Often, there is an inverse relationship between recall and precision. It means that it is possible to increase one at the cost of other. Generally, it is relatively easy for an IR system to achieve either high recall or high precision; however, it is challenging to achieve both. Thus, instead of discussing recall and precision in isolation, either values of one measure are compared for a fixed level at the other measure. For instance, 80% recall at a level of 75% precision.

15.2 INDEXING OF TEXT DOCUMENTS

Efficient index structure plays an important role in efficient processing of queries in an IR system. Size of the index depends on the number of terms in the document collection. Thus, documents are preprocessed to eliminate irrelevant terms such as stop words. In addition, IR system may also apply stemming, in which all related terms are reduced to the simplest and the most significant form without loss of generality. For example, the terms index, indexing, and indexed stem to the simplest term index. This step provides two advantages, firstly, it reduces the number of terms for indexing, secondly, it allows user to retrieve documents that contain variant of exact query term. Two widely used indexing techniques are inverted index and signature file index.

Inverted Index

Inverted index maps each term t to a list (called inverted list) of documents that contain the term t. The entry for a document in the inverted list also provides location within the document where t occurs. The collection of inverted lists is called postings file. Consider the Figure 15.4, which shows the inverted index of our example documents shown in Figure 15.1.
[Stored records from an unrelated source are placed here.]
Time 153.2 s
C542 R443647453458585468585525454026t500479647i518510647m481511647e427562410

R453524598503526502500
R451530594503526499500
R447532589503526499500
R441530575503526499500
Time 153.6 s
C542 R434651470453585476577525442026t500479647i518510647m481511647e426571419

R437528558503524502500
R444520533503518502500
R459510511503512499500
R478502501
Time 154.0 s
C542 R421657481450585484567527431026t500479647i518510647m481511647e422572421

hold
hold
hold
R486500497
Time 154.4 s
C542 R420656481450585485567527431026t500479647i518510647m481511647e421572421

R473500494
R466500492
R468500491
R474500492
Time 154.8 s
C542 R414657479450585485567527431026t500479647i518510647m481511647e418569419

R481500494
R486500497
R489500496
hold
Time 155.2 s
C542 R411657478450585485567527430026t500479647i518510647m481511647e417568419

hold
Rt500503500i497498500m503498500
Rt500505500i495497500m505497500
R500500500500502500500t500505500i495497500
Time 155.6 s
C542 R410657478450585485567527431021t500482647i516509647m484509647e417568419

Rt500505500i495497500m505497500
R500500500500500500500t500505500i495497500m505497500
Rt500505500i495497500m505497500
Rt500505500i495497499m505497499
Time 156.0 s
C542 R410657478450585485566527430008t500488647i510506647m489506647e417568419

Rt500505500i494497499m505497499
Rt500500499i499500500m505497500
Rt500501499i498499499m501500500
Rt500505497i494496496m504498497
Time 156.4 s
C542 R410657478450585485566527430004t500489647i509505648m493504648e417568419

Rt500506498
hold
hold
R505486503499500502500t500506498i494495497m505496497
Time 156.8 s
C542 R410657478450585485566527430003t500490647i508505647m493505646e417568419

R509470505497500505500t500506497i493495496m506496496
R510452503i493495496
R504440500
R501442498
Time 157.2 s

Fig. 15.4 An example of inverted index

Fig. 15.4 An example of inverted index

Since the term ‘computer’ occurs at location 1 in document A, the entry for document A in the inverted list for term ‘computer’ contains location 1. Similarly, the entry for document C for term ‘mouse’ contains location 1 and 4. Such a data structure not only enables fast retrieval of documents for a given query but also supports relevance ranking. However, inverted index file requires large amount of space. Sometimes the index grows up to several 100 times of the original file, which is a major disadvantage of inverted index.

An inverted list can be very large for large document collections, and thus, must be stored on disk. Mostly, a list spans multiple disk pages and is maintained as a linked list of pages. Alternatively, system might keep it in consecutive pages to minimize the I/O operations required to access the list. Further, to quickly find the inverted list for a given query keyword, a second index structure such as B+-tree or hash index is created for all the possible keywords. This index, called the lexicon, not only contains the address of inverted lists on disks, but it may also contain some additional information. For instance, in our example, each entry in the lexicon index contains address of inverted list and the number of documents in which the term occurs. Lexicon is much smaller than the postings file, and is kept in the memory. Thus, it enables quick retrieval of the inverted list for a given query term.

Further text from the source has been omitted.